Similar trend in Irish marriages

This survey fits in with recent trends in Irish marriages. This year, the CSO published partial data based on last year’s marriage figures. Atheist Ireland then obtained and published the full breakdown by ceremony type.

Of every ten Irish marriages, four are now secular. This is twice as many as twenty years ago. Within this, Civil Registry marriages are now the most popular. In the past two years alone, they are up from a quarter of all marriages to a third.

Just over a third of Irish marriages are now Christian. This is down from a massive eighty percent twenty years ago. Within this, in the past two years alone, Catholic marriages have dropped from most popular at four in ten, to second place with three in ten.

Almost a quarter of Irish marriages are now some variation of Spiritualist, Pagan, or Celtic. This is up from zero twenty years ago, and up from twenty percent two years ago. These are legally classified as religious, but are very different to traditional religious weddings.

If this trend continues, these could overtake Christian marriages, and be the second most popular type behind Secular.

Iona Institute briefing note on New Age weddings

The Iona Institute produced a briefing note last year on the rapid rise in what it called New Age weddings. This asked: ‘A big question is how the mainstream Churches should respond. How can they re-engage with couples and how far should it go to do so?’

Some extracts from this briefing note include:

‘It is difficult to classify some of these emerging religious organisations but many practice a bespoke type of spirituality tailored to the couple’s desires. They could loosely be described as ‘New Age’, but this is a contested term. (p3)

Citing Heelas and Woodward, Løøv elucidates what she means by New Age by outlining the difference between ‘subjective-life spiritualities’ and ‘life-as-religion’.

  • In ‘life-as-religion’ (Catholicism is an example), authority is embedded in a hierarchical structure and theological dogmas, and the individual is expected to adhere to a preordained system of beliefs and values.
  • In contrast, subjective-life spiritualities are characterised by an emphasis on the individual self as the authority, agent, and goal of spiritual practices. (p4)

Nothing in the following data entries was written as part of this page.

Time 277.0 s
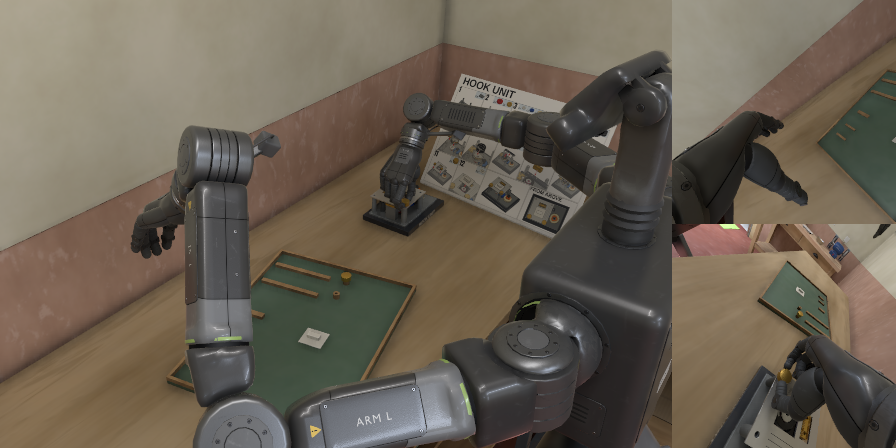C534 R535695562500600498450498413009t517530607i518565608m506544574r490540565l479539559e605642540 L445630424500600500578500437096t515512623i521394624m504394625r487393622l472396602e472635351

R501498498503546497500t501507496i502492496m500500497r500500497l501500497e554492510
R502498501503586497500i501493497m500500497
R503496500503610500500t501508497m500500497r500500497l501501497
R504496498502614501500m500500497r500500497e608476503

The Pew Research Center has pointed out that many US Christians also hold New Age beliefs, including ‘belief in reincarnation, astrology, psychics and the presence of spiritual energy in physical objects like mountains or trees’. The situation is probably no different in Ireland, with some people not even realising (for example) a belief in reincarnation is incompatible with Christianity. (p4)

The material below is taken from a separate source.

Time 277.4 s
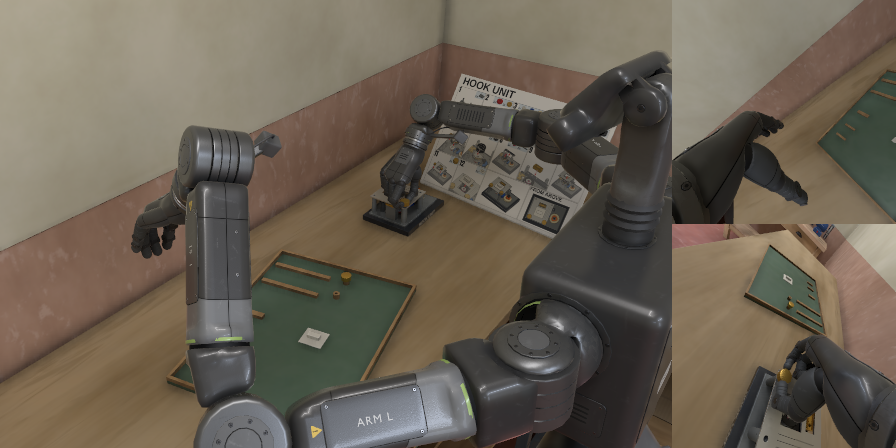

What is clear is that it is misleading to describe these broadly New Age organisations as denominations, which implies a degree of adherence to institutional religion that they emphatically reject. (p4)’

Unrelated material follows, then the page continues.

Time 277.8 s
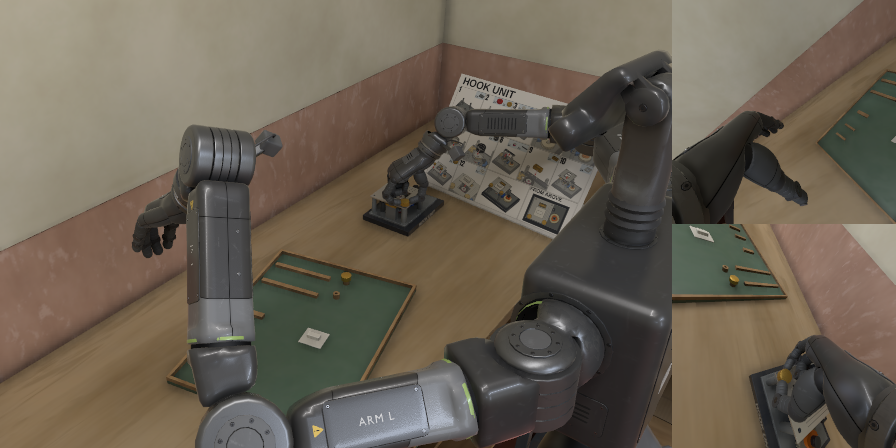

These extracts show how institutional religions are uneasy with self-identification and individual choice. That’s one of the core issues that these trends reveal. Let’s continue with more extracts:

‘While increasing secularisation and the impact of several decades of sexual abuse scandals are implicated in the drop in Catholic weddings, there are also several commercial drivers of the phenomenon. [Weddings in venues other than registry offices] did not take place until 2007, when as Carl O’Brien of the Irish Times said, ‘Hotels, castles and country houses [were] queuing up to cash in on changes to marriage laws.’ (p4)

It raises questions for the Christian Churches. Why are people drawn to these ceremonies? What impact is it having on traditional Christian belief? And is there anything the Churches can do to encourage more couples to participate in Christian marriage? (p5)

If, however, we believe as Christians in the Good News, we cannot be sanguine about so many seeking alternative meaning systems, some of which are antithetical to Christianity, at such a crucial transition time as deciding to marry, even if we allow that some are being nudged towards these ceremonies by hotels for commercial reasons. (p6)’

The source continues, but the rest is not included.